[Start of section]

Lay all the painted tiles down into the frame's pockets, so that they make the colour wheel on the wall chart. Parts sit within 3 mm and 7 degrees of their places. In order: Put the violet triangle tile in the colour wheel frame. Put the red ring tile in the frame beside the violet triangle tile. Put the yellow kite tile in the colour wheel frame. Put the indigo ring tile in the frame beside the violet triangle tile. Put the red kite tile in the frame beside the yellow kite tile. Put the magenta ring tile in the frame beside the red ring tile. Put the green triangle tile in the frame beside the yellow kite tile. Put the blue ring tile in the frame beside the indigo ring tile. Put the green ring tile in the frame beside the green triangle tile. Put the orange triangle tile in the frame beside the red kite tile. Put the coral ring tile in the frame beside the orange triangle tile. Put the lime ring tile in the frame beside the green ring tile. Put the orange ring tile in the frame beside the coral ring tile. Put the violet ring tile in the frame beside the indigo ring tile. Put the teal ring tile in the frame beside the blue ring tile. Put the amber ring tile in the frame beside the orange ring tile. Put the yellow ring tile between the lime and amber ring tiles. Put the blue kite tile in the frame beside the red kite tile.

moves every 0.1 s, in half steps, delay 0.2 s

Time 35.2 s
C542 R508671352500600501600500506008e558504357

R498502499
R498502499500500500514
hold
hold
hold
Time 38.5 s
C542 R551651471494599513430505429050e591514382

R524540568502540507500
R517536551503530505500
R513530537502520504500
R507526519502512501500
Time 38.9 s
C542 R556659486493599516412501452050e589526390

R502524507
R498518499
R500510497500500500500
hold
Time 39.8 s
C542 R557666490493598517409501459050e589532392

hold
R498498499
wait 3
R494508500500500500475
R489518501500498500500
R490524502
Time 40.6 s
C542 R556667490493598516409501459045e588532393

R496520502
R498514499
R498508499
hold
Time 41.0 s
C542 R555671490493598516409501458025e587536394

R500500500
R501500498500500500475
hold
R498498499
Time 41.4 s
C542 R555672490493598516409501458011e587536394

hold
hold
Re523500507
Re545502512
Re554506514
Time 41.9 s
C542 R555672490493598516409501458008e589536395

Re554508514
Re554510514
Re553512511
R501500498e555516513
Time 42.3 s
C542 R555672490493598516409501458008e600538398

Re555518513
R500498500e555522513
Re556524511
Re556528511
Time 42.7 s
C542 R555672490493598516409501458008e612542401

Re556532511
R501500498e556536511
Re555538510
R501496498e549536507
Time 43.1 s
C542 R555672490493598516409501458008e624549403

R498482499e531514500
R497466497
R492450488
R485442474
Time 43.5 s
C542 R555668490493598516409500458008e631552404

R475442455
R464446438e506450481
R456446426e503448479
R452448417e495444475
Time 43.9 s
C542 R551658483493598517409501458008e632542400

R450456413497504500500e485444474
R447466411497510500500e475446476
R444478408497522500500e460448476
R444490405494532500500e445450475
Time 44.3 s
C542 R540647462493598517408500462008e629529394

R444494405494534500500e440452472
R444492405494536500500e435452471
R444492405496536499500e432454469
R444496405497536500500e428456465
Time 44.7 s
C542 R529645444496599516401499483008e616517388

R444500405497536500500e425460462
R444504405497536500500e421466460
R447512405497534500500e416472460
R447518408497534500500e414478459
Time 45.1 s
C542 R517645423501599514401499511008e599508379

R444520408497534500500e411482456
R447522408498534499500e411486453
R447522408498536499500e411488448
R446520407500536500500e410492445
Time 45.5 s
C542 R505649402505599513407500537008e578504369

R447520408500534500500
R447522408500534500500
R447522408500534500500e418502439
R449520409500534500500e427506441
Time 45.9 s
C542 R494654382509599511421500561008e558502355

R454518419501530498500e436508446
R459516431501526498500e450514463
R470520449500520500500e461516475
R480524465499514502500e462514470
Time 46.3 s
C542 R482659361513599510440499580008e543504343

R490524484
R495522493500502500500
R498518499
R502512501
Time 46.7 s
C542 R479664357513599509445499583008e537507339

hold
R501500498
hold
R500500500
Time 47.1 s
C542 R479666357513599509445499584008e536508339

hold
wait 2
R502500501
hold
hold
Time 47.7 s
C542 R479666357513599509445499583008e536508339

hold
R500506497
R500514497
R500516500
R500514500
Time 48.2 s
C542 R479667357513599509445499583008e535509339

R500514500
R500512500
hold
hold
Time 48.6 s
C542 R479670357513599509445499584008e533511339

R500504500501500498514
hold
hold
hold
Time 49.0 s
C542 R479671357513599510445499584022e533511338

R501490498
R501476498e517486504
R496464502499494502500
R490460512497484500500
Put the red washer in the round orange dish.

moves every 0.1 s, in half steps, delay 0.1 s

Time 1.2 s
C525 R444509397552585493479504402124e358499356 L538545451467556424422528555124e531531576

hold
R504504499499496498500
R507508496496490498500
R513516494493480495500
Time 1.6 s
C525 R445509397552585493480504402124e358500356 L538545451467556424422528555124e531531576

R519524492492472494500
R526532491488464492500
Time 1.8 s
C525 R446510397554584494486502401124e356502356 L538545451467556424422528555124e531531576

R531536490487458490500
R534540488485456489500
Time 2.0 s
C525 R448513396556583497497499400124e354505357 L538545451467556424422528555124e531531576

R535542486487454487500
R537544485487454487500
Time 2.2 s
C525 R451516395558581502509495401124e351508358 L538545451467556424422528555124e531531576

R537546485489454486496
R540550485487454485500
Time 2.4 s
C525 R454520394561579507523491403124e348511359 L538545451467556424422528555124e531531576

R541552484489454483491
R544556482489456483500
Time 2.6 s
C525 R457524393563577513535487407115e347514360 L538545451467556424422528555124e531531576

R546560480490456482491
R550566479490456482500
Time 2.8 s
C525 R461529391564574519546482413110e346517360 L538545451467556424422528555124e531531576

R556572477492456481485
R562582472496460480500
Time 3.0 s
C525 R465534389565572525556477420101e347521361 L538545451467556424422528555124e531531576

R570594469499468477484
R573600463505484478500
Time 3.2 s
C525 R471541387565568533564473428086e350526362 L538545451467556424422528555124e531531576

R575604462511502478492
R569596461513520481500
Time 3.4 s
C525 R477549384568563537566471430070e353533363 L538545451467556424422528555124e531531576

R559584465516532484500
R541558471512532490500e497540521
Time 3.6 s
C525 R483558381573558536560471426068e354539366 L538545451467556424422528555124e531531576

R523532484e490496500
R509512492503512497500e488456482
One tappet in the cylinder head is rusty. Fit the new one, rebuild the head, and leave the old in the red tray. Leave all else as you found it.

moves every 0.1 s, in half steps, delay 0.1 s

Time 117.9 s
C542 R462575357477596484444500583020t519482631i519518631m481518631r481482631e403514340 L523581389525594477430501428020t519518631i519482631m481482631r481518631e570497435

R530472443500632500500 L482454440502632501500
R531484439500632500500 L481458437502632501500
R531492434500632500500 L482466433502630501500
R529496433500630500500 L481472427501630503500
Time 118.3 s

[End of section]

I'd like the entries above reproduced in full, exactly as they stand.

Lay all the painted tiles down into the frame's pockets, so that they make the colour wheel on the wall chart. Parts sit within 3 mm and 7 degrees of their places. In order: Put the violet triangle tile in the colour wheel frame. Put the red ring tile in the frame beside the violet triangle tile. Put the yellow kite tile in the colour wheel frame. Put the indigo ring tile in the frame beside the violet triangle tile. Put the red kite tile in the frame beside the yellow kite tile. Put the magenta ring tile in the frame beside the red ring tile. Put the green triangle tile in the frame beside the yellow kite tile. Put the blue ring tile in the frame beside the indigo ring tile. Put the green ring tile in the frame beside the green triangle tile. Put the orange triangle tile in the frame beside the red kite tile. Put the coral ring tile in the frame beside the orange triangle tile. Put the lime ring tile in the frame beside the green ring tile. Put the orange ring tile in the frame beside the coral ring tile. Put the violet ring tile in the frame beside the indigo ring tile. Put the teal ring tile in the frame beside the blue ring tile. Put the amber ring tile in the frame beside the orange ring tile. Put the yellow ring tile between the lime and amber ring tiles. Put the blue kite tile in the frame beside the red kite tile.

moves every 0.1 s, in half steps, delay 0.2 s

Time 35.2 s
C542 R508671352500600501600500506008e558504357

R498502499
R498502499500500500514
hold
hold
hold
Time 38.5 s
C542 R551651471494599513430505429050e591514382

R524540568502540507500
R517536551503530505500
R513530537502520504500
R507526519502512501500
Time 38.9 s
C542 R556659486493599516412501452050e589526390

R502524507
R498518499
R500510497500500500500
hold
Time 39.8 s
C542 R557666490493598517409501459050e589532392

hold
R498498499
wait 3
R494508500500500500475
R489518501500498500500
R490524502
Time 40.6 s
C542 R556667490493598516409501459045e588532393

R496520502
R498514499
R498508499
hold
Time 41.0 s
C542 R555671490493598516409501458025e587536394

R500500500
R501500498500500500475
hold
R498498499
Time 41.4 s
C542 R555672490493598516409501458011e587536394

hold
hold
Re523500507
Re545502512
Re554506514
Time 41.9 s
C542 R555672490493598516409501458008e589536395

Re554508514
Re554510514
Re553512511
R501500498e555516513
Time 42.3 s
C542 R555672490493598516409501458008e600538398

Re555518513
R500498500e555522513
Re556524511
Re556528511
Time 42.7 s
C542 R555672490493598516409501458008e612542401

Re556532511
R501500498e556536511
Re555538510
R501496498e549536507
Time 43.1 s
C542 R555672490493598516409501458008e624549403

R498482499e531514500
R497466497
R492450488
R485442474
Time 43.5 s
C542 R555668490493598516409500458008e631552404

R475442455
R464446438e506450481
R456446426e503448479
R452448417e495444475
Time 43.9 s
C542 R551658483493598517409501458008e632542400

R450456413497504500500e485444474
R447466411497510500500e475446476
R444478408497522500500e460448476
R444490405494532500500e445450475
Time 44.3 s
C542 R540647462493598517408500462008e629529394

R444494405494534500500e440452472
R444492405494536500500e435452471
R444492405496536499500e432454469
R444496405497536500500e428456465
Time 44.7 s
C542 R529645444496599516401499483008e616517388

R444500405497536500500e425460462
R444504405497536500500e421466460
R447512405497534500500e416472460
R447518408497534500500e414478459
Time 45.1 s
C542 R517645423501599514401499511008e599508379

R444520408497534500500e411482456
R447522408498534499500e411486453
R447522408498536499500e411488448
R446520407500536500500e410492445
Time 45.5 s
C542 R505649402505599513407500537008e578504369

R447520408500534500500
R447522408500534500500
R447522408500534500500e418502439
R449520409500534500500e427506441
Time 45.9 s
C542 R494654382509599511421500561008e558502355

R454518419501530498500e436508446
R459516431501526498500e450514463
R470520449500520500500e461516475
R480524465499514502500e462514470
Time 46.3 s
C542 R482659361513599510440499580008e543504343

R490524484
R495522493500502500500
R498518499
R502512501
Time 46.7 s
C542 R479664357513599509445499583008e537507339

hold
R501500498
hold
R500500500
Time 47.1 s
C542 R479666357513599509445499584008e536508339

hold
wait 2
R502500501
hold
hold
Time 47.7 s
C542 R479666357513599509445499583008e536508339

hold
R500506497
R500514497
R500516500
R500514500
Time 48.2 s
C542 R479667357513599509445499583008e535509339

R500514500
R500512500
hold
hold
Time 48.6 s
C542 R479670357513599509445499584008e533511339

R500504500501500498514
hold
hold
hold
Time 49.0 s
C542 R479671357513599510445499584022e533511338

R501490498
R501476498e517486504
R496464502499494502500
R490460512497484500500
Put the red washer in the round orange dish.

moves every 0.1 s, in half steps, delay 0.1 s

Time 1.2 s
C525 R444509397552585493479504402124e358499356 L538545451467556424422528555124e531531576

hold
R504504499499496498500
R507508496496490498500
R513516494493480495500
Time 1.6 s
C525 R445509397552585493480504402124e358500356 L538545451467556424422528555124e531531576

R519524492492472494500
R526532491488464492500
Time 1.8 s
C525 R446510397554584494486502401124e356502356 L538545451467556424422528555124e531531576

R531536490487458490500
R534540488485456489500
Time 2.0 s
C525 R448513396556583497497499400124e354505357 L538545451467556424422528555124e531531576

R535542486487454487500
R537544485487454487500
Time 2.2 s
C525 R451516395558581502509495401124e351508358 L538545451467556424422528555124e531531576

R537546485489454486496
R540550485487454485500
Time 2.4 s
C525 R454520394561579507523491403124e348511359 L538545451467556424422528555124e531531576

R541552484489454483491
R544556482489456483500
Time 2.6 s
C525 R457524393563577513535487407115e347514360 L538545451467556424422528555124e531531576

R546560480490456482491
R550566479490456482500
Time 2.8 s
C525 R461529391564574519546482413110e346517360 L538545451467556424422528555124e531531576

R556572477492456481485
R562582472496460480500
Time 3.0 s
C525 R465534389565572525556477420101e347521361 L538545451467556424422528555124e531531576

R570594469499468477484
R573600463505484478500
Time 3.2 s
C525 R471541387565568533564473428086e350526362 L538545451467556424422528555124e531531576

R575604462511502478492
R569596461513520481500
Time 3.4 s
C525 R477549384568563537566471430070e353533363 L538545451467556424422528555124e531531576

R559584465516532484500
R541558471512532490500e497540521
Time 3.6 s
C525 R483558381573558536560471426068e354539366 L538545451467556424422528555124e531531576

R523532484e490496500
R509512492503512497500e488456482
One tappet in the cylinder head is rusty. Fit the new one, rebuild the head, and leave the old in the red tray. Leave all else as you found it.

moves every 0.1 s, in half steps, delay 0.1 s

Time 117.9 s
C542 R462575357477596484444500583020t519482631i519518631m481518631r481482631e403514340 L523581389525594477430501428020t519518631i519482631m481482631r481518631e570497435

R530472443500632500500 L482454440502632501500
R531484439500632500500 L481458437502632501500
R531492434500632500500 L482466433502630501500
R529496433500630500500 L481472427501630503500
Time 118.3 s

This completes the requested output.